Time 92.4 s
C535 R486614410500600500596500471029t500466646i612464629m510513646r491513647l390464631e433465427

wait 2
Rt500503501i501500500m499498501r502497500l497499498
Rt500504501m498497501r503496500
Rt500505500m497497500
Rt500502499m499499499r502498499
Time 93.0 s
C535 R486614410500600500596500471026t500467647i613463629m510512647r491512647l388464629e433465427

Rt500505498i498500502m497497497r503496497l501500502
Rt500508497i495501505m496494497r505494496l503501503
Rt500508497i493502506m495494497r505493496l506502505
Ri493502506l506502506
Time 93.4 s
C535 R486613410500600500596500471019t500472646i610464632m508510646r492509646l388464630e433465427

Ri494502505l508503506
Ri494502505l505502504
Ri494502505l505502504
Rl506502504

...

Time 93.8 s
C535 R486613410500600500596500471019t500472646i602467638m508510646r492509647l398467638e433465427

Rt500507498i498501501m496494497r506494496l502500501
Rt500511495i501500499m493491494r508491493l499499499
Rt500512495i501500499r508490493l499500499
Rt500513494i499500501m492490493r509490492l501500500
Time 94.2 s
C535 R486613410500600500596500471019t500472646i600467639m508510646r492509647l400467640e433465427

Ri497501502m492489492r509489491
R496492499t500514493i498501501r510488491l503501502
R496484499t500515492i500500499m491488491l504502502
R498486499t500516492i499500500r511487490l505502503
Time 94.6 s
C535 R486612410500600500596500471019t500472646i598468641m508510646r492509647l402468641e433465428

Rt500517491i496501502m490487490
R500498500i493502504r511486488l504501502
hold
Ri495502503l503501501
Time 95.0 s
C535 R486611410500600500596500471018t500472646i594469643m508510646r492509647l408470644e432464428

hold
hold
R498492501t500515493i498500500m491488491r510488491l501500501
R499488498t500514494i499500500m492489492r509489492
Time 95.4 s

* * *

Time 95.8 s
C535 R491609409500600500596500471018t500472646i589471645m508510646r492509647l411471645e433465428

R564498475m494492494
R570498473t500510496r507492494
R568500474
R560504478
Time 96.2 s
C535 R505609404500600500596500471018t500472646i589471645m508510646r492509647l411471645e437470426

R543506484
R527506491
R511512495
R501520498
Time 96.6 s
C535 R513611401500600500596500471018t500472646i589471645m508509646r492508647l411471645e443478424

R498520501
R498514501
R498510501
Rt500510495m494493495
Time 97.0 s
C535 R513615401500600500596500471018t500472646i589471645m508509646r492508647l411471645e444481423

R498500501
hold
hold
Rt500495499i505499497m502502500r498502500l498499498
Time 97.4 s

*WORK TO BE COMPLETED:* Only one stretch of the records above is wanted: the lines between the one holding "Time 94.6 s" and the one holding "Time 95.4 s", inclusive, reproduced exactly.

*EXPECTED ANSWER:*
Time 94.6 s
C535 R486612410500600500596500471019t500472646i598468641m508510646r492509647l402468641e433465428

Rt500517491i496501502m490487490
R500498500i493502504r511486488l504501502
hold
Ri495502503l503501501
Time 95.0 s
C535 R486611410500600500596500471018t500472646i594469643m508510646r492509647l408470644e432464428

hold
hold
R498492501t500515493i498500500m491488491r510488491l501500501
R499488498t500514494i499500500m492489492r509489492
Time 95.4 s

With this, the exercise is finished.